この手だけは、ぜったい離さない
「ちなみに明日の現場は、そこの小学校なんだよ。外壁を塗り替えるとかなんとかで、朝から足場を組みに行くんだ」
「へぇ、そうなの?だったらうちの家の2階の窓から小学校が見えるから、洋くんのことも見えるかな?でもどうせなら、もっと近くで洋くんの仕事ぶりを見てみたいなぁ」
「別に見なくていいっての」と口を尖らせた洋くんは、ほんのり赤くなった顔をそっぽに向けた。
「あはは、冗談だよ冗談。

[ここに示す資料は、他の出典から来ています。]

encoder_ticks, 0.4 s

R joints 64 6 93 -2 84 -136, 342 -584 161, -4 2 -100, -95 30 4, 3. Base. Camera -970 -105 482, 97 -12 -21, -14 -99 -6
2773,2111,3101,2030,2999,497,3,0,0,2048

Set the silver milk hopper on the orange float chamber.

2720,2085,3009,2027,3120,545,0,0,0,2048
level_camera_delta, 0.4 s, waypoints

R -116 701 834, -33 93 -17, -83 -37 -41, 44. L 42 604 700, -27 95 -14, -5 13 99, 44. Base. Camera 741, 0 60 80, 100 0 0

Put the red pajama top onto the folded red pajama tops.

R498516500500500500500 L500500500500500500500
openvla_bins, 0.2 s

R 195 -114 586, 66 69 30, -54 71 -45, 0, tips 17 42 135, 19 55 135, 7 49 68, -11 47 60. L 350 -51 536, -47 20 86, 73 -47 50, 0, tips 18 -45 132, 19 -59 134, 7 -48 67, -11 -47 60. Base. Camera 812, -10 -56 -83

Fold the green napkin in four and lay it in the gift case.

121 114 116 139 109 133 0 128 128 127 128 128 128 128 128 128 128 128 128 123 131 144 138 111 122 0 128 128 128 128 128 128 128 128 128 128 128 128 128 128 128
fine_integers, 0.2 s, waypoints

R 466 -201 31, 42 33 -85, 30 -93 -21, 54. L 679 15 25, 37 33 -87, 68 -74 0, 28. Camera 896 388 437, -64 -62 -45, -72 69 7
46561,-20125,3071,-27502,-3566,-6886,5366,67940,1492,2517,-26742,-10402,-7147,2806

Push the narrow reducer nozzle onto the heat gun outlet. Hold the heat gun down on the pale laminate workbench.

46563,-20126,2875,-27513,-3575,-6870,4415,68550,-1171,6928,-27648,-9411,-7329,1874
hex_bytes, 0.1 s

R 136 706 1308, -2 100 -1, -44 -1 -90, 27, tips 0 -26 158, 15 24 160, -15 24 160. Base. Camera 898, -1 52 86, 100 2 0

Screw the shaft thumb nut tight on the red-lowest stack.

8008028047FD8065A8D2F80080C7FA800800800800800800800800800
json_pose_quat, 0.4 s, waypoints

見に行かないよ。洋くんや他の人たちの仕事の邪魔になるようなことはぜったいにしないから安心して」
とは言ったものの、やっぱり見てみたいから2階の窓から洋くんを探すかもしれないけど。
って、遠いから人が見えても誰が誰だかわからないんだけどね。
「いや……待て。昼の休憩の1時間だったら会えるから。そんなに見たいっつーんなら、小学校まで来てくれるなら会ってやってもいいけど…?」
「えっ……いいのっ?本当にいいの?」
「まぁ……うん。つっても、あくまで休憩時間だから仕事ぶりは見せられないけどな」
と笑った洋くんの頬は、さっきよりも赤みを増しているように思えた。
洋くんの仕事ぶりが見えなくても、1時間だけでも会話ができるならそっちの方が断然いい。